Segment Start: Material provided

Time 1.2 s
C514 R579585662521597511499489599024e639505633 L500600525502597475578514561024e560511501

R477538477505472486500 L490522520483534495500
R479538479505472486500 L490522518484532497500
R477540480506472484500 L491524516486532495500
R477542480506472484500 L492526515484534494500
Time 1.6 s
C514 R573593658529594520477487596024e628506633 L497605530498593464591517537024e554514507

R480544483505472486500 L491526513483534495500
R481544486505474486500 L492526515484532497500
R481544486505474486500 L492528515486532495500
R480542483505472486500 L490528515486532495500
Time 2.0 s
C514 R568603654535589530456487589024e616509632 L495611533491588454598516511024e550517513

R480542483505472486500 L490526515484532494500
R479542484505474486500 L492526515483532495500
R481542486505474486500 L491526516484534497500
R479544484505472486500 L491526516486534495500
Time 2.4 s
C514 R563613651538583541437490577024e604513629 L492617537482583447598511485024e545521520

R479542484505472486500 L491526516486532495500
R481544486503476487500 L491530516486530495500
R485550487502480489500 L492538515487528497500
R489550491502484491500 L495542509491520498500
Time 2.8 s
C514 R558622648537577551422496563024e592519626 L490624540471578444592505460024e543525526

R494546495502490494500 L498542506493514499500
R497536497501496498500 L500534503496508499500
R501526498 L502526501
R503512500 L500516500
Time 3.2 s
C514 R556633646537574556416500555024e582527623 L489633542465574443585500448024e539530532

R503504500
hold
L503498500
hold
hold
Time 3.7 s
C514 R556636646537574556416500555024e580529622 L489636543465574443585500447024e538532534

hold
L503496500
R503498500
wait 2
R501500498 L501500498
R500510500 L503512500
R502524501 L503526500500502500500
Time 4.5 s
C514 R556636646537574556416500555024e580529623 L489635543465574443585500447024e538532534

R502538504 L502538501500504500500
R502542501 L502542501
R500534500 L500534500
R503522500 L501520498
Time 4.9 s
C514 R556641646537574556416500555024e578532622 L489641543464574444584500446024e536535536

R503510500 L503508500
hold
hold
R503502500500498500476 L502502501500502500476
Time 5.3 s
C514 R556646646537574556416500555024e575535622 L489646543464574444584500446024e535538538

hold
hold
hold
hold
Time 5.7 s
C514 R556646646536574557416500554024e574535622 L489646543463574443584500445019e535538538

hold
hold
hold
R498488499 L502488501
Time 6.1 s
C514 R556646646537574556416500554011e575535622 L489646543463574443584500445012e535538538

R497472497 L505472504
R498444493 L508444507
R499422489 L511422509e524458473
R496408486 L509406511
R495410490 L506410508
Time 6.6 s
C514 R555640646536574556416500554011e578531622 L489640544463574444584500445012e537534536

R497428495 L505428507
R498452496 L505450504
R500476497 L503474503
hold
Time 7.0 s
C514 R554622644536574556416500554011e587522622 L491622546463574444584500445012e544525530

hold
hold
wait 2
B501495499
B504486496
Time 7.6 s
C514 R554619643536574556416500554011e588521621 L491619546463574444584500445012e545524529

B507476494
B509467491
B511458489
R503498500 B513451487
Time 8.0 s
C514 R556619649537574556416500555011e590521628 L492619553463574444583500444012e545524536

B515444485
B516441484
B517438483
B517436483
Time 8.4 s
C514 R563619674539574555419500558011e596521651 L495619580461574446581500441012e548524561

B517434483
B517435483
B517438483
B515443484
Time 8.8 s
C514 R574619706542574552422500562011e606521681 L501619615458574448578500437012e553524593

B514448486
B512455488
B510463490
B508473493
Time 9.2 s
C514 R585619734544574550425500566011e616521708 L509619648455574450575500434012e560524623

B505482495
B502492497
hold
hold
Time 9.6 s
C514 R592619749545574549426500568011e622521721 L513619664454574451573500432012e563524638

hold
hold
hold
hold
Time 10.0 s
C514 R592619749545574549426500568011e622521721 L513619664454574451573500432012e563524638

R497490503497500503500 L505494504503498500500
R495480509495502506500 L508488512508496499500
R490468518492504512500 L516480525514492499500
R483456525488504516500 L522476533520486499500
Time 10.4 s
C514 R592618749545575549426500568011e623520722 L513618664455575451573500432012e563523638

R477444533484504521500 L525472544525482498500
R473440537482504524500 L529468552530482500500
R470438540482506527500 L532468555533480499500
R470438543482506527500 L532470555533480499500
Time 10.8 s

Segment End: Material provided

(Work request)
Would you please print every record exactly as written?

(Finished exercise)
Time 1.2 s
C514 R579585662521597511499489599024e639505633 L500600525502597475578514561024e560511501

R477538477505472486500 L490522520483534495500
R479538479505472486500 L490522518484532497500
R477540480506472484500 L491524516486532495500
R477542480506472484500 L492526515484534494500
Time 1.6 s
C514 R573593658529594520477487596024e628506633 L497605530498593464591517537024e554514507

R480544483505472486500 L491526513483534495500
R481544486505474486500 L492526515484532497500
R481544486505474486500 L492528515486532495500
R480542483505472486500 L490528515486532495500
Time 2.0 s
C514 R568603654535589530456487589024e616509632 L495611533491588454598516511024e550517513

R480542483505472486500 L490526515484532494500
R479542484505474486500 L492526515483532495500
R481542486505474486500 L491526516484534497500
R479544484505472486500 L491526516486534495500
Time 2.4 s
C514 R563613651538583541437490577024e604513629 L492617537482583447598511485024e545521520

R479542484505472486500 L491526516486532495500
R481544486503476487500 L491530516486530495500
R485550487502480489500 L492538515487528497500
R489550491502484491500 L495542509491520498500
Time 2.8 s
C514 R558622648537577551422496563024e592519626 L490624540471578444592505460024e543525526

R494546495502490494500 L498542506493514499500
R497536497501496498500 L500534503496508499500
R501526498 L502526501
R503512500 L500516500
Time 3.2 s
C514 R556633646537574556416500555024e582527623 L489633542465574443585500448024e539530532

R503504500
hold
L503498500
hold
hold
Time 3.7 s
C514 R556636646537574556416500555024e580529622 L489636543465574443585500447024e538532534

hold
L503496500
R503498500
wait 2
R501500498 L501500498
R500510500 L503512500
R502524501 L503526500500502500500
Time 4.5 s
C514 R556636646537574556416500555024e580529623 L489635543465574443585500447024e538532534

R502538504 L502538501500504500500
R502542501 L502542501
R500534500 L500534500
R503522500 L501520498
Time 4.9 s
C514 R556641646537574556416500555024e578532622 L489641543464574444584500446024e536535536

R503510500 L503508500
hold
hold
R503502500500498500476 L502502501500502500476
Time 5.3 s
C514 R556646646537574556416500555024e575535622 L489646543464574444584500446024e535538538

hold
hold
hold
hold
Time 5.7 s
C514 R556646646536574557416500554024e574535622 L489646543463574443584500445019e535538538

hold
hold
hold
R498488499 L502488501
Time 6.1 s
C514 R556646646537574556416500554011e575535622 L489646543463574443584500445012e535538538

R497472497 L505472504
R498444493 L508444507
R499422489 L511422509e524458473
R496408486 L509406511
R495410490 L506410508
Time 6.6 s
C514 R555640646536574556416500554011e578531622 L489640544463574444584500445012e537534536

R497428495 L505428507
R498452496 L505450504
R500476497 L503474503
hold
Time 7.0 s
C514 R554622644536574556416500554011e587522622 L491622546463574444584500445012e544525530

hold
hold
wait 2
B501495499
B504486496
Time 7.6 s
C514 R554619643536574556416500554011e588521621 L491619546463574444584500445012e545524529

B507476494
B509467491
B511458489
R503498500 B513451487
Time 8.0 s
C514 R556619649537574556416500555011e590521628 L492619553463574444583500444012e545524536

B515444485
B516441484
B517438483
B517436483
Time 8.4 s
C514 R563619674539574555419500558011e596521651 L495619580461574446581500441012e548524561

B517434483
B517435483
B517438483
B515443484
Time 8.8 s
C514 R574619706542574552422500562011e606521681 L501619615458574448578500437012e553524593

B514448486
B512455488
B510463490
B508473493
Time 9.2 s
C514 R585619734544574550425500566011e616521708 L509619648455574450575500434012e560524623

B505482495
B502492497
hold
hold
Time 9.6 s
C514 R592619749545574549426500568011e622521721 L513619664454574451573500432012e563524638

hold
hold
hold
hold
Time 10.0 s
C514 R592619749545574549426500568011e622521721 L513619664454574451573500432012e563524638

R497490503497500503500 L505494504503498500500
R495480509495502506500 L508488512508496499500
R490468518492504512500 L516480525514492499500
R483456525488504516500 L522476533520486499500
Time 10.4 s
C514 R592618749545575549426500568011e623520722 L513618664455575451573500432012e563523638

R477444533484504521500 L525472544525482498500
R473440537482504524500 L529468552530482500500
R470438540482506527500 L532468555533480499500
R470438543482506527500 L532470555533480499500
Time 10.8 s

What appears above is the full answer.